NEWS
MRManalyzeR 0.99.0
- Initial Bioconductor submission.
- Post-acquisition processing of targeted LC-MS/MS lipidomics and metabolomics
results exported from Waters TargetLynx or Skyline, or supplied as a plain
sample-by-analyte matrix: peak-matrix assembly, S/N and LOD/LOQ filtering,
blank filtering, missing-value imputation, normalisation, internal-standard
and volume adjustment of vendor-reported concentrations, and batch
correction.

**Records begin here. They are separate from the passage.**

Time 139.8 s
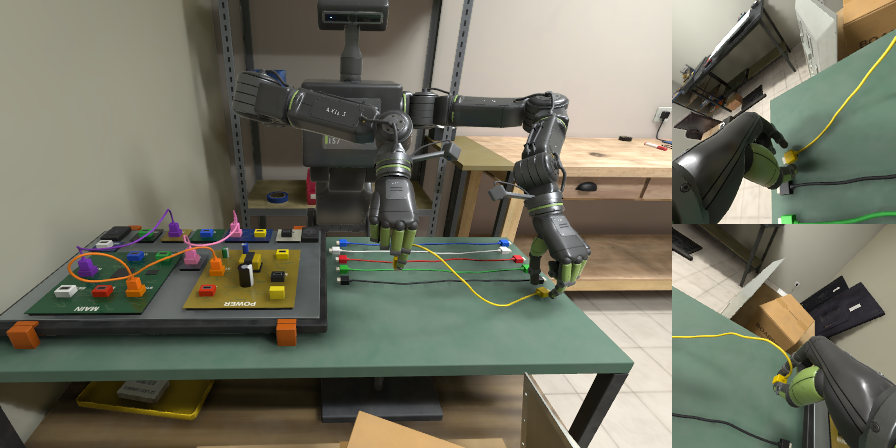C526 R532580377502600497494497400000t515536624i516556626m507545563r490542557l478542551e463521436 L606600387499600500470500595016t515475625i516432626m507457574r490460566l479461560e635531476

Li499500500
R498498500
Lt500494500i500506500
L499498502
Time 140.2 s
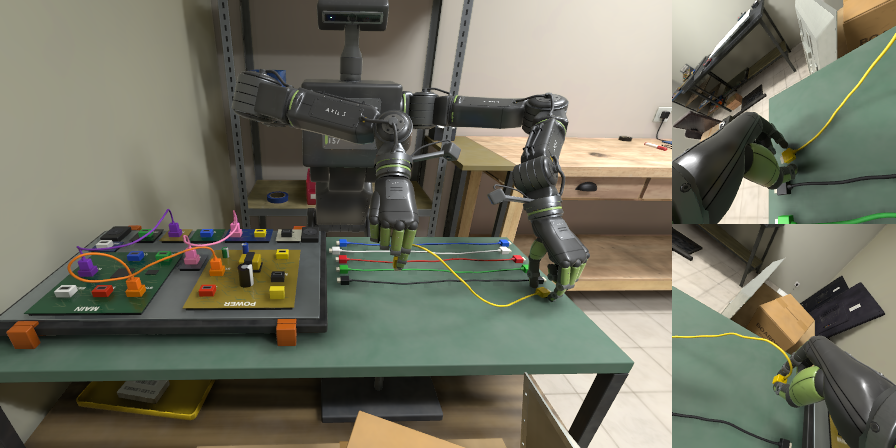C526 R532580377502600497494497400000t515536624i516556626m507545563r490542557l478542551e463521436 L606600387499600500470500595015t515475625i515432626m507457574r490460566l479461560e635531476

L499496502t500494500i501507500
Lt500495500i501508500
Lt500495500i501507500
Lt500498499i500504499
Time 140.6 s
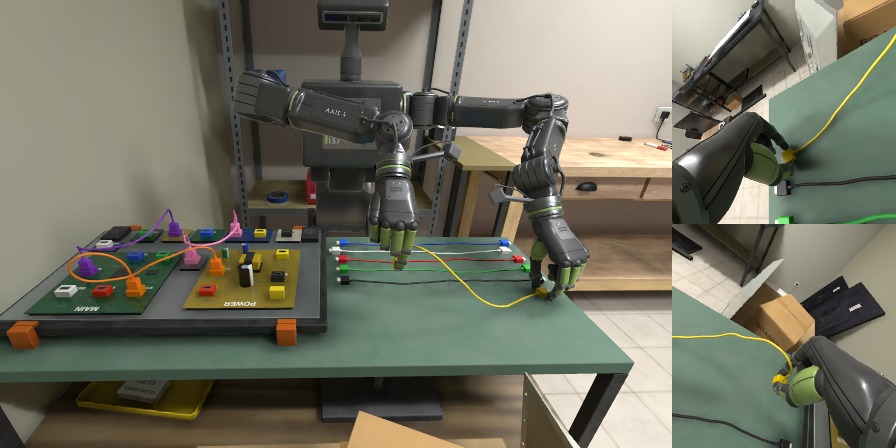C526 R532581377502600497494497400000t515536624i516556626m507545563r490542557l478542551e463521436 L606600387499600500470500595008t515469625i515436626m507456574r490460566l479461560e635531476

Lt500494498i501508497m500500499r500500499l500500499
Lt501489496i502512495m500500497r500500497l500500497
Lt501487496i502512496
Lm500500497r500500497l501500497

Chromatographic peak detection, integration and
calibration-curve fitting are outside its scope.
- Every step is an exported function operating on a
struct::DatasetExperiment; a whole workflow can additionally be driven
from a single YAML config via run_MRManalyzeR().
- Self-contained HTML data-quality and statistical reports: group summaries,
PCA, sample x feature heatmaps, volcano plots, feature-feature correlations,
linear models, and enzyme-activity ion ratios.

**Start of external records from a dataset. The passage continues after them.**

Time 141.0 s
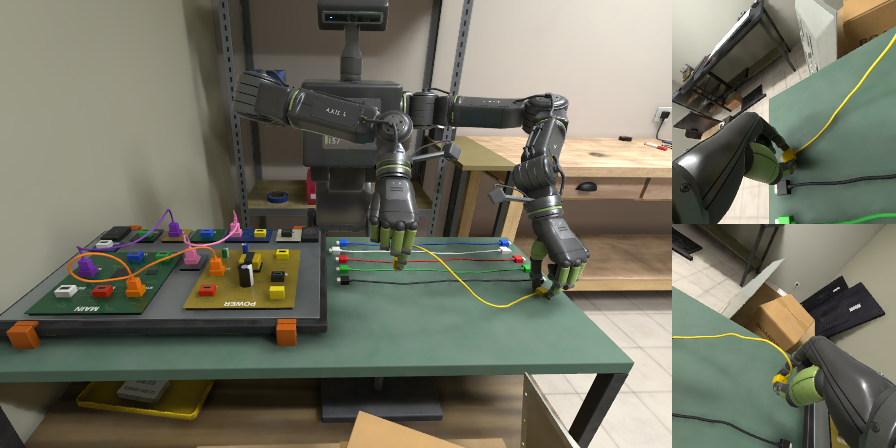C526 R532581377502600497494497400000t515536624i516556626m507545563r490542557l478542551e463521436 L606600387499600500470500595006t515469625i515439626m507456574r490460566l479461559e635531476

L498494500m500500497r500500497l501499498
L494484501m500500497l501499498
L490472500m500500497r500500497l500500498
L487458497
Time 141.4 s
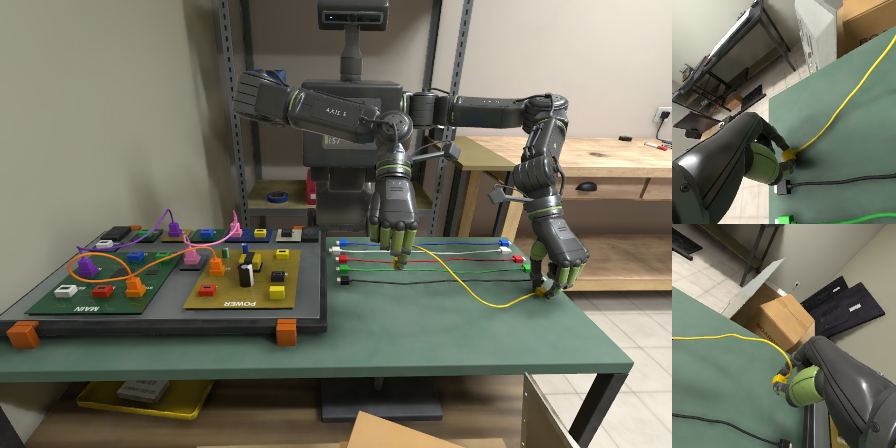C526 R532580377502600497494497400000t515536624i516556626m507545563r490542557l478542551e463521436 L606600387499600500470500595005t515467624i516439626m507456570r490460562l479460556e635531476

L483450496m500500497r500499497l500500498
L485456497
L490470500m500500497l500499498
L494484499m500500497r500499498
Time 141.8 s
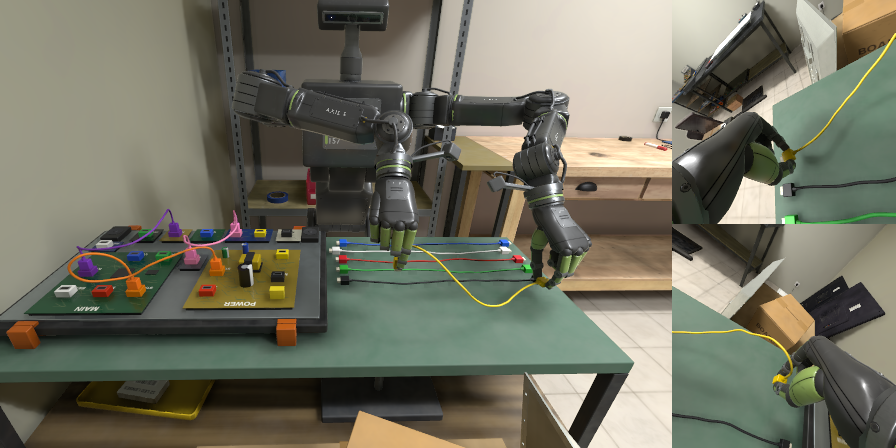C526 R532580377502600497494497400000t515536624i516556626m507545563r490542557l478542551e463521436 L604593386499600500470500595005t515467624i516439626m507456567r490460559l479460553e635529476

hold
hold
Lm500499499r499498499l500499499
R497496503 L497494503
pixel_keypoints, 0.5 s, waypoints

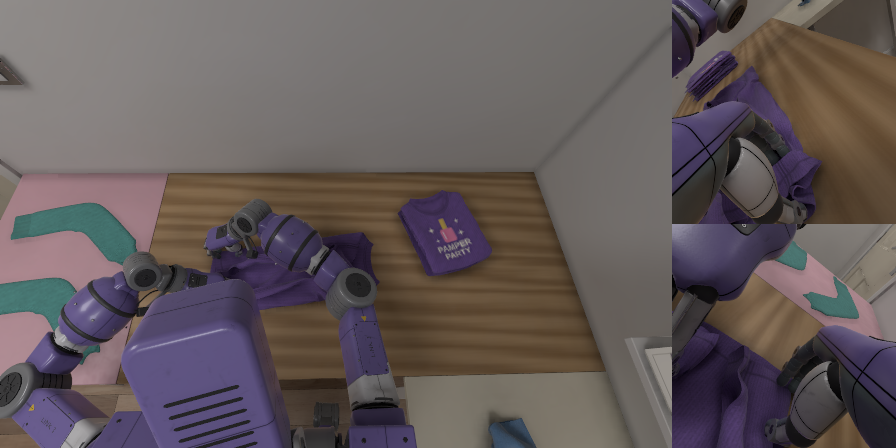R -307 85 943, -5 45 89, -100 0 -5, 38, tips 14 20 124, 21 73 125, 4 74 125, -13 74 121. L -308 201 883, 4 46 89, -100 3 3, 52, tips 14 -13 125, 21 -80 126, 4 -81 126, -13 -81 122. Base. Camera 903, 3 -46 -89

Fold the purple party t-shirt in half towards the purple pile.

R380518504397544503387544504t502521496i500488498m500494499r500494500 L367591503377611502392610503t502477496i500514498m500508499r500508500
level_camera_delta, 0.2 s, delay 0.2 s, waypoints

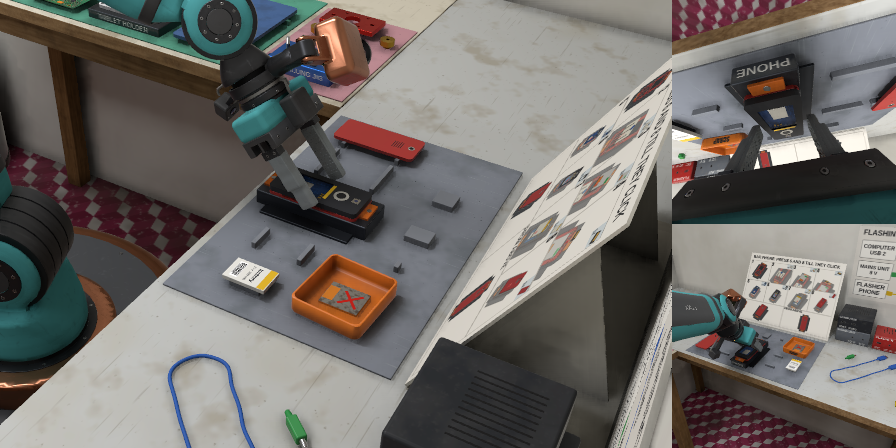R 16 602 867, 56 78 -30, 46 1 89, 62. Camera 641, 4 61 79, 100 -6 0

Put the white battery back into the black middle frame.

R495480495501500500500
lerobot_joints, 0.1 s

run_MRManalyzeR_combine() merges multiple acquisition panels into a single
analysis.
run_example() runs the full workflow on the bundled example dataset
(a subset of Kolmert et al. 2018, doi:10.1016/j.prostaglandins.2018.05.005).
- Every processing step is also an exported function operating on a
struct::DatasetExperiment: read_targetlynx() / read_skyline(),
assemble_dataset(), filter_blanks(), normalise_matrix(),
adjust_concentration(), impute_missing() and correct_batch(), composed
by process_dataset().
- Per-compound quality metrics (
CV_QC, CV_sample and their ratio) are
written into the dataset's variable_meta.
- A second bundled dataset,
example_synthetic.xlsx (plus the processed
example_synthetic.RDS), is entirely simulated from a fixed seed: two
chromatographic batches, per-sample protein amounts and reconstitution
volumes, and a planted treatment effect on 5 of its 20 analytes, so
normalisation, concentration adjustment, batch correction and the statistics
can each be demonstrated against a known truth.